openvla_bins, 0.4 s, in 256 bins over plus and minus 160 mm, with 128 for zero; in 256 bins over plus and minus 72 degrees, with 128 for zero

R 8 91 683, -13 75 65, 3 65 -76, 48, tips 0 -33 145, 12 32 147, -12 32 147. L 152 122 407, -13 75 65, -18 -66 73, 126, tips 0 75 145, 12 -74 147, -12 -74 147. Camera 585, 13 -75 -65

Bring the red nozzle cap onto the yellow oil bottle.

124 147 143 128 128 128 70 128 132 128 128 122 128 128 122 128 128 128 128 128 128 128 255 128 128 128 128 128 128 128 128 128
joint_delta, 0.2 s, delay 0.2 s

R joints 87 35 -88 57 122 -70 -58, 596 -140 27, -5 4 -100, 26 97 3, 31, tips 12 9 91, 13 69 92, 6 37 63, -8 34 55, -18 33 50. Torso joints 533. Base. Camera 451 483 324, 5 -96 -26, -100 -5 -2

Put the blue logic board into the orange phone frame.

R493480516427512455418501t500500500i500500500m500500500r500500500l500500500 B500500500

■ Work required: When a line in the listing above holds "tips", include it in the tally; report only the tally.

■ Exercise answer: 2